Kepala Dinas Ketahanan Pangan dan Pertanian Kabupaten Blitar, Toha Mashuri, menjelaskan bahwa sebanyak 19 unit alsintan dari Pemerintah Provinsi Jawa Timur dibagikan kepada kelompok tani yang sudah terdaftar. Jenis bantuan yang diberikan antara lain CHB, hand traktor, hand traktor rotary, corn shelter mobile, transplanter, dan kultivator. Toha menegaskan, alsintan ini akan membantu petani untuk lebih cepat dalam proses pengolahan lahan, penanaman, hingga pascapanen.

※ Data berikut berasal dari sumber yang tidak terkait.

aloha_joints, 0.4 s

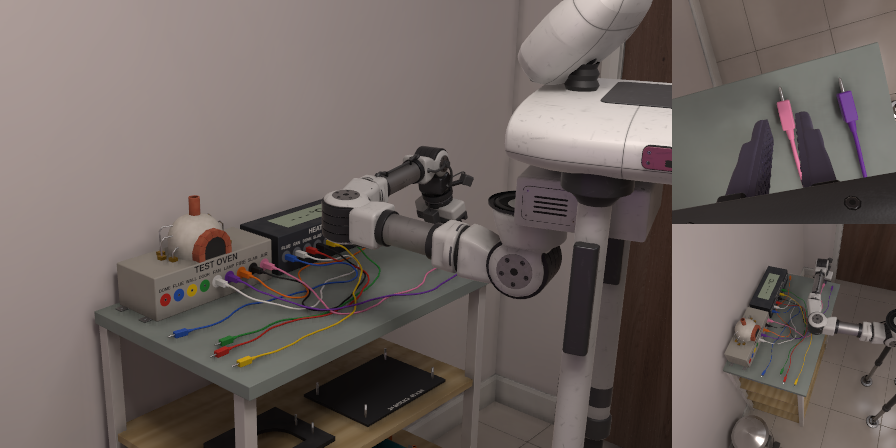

Dengan adanya bantuan ini, diharapkan petani di Kabupaten Blitar semakin terbantu, tidak hanya dalam mengurangi biaya dan tenaga kerja, tetapi juga dalam meningkatkan produktivitas serta kualitas hasil pertanian. Modernisasi pertanian melalui dukungan alsintan dipandang menjadi salah satu kunci untuk menjaga ketersediaan pangan yang berkelanjutan di Kabupaten Blitar. (riz)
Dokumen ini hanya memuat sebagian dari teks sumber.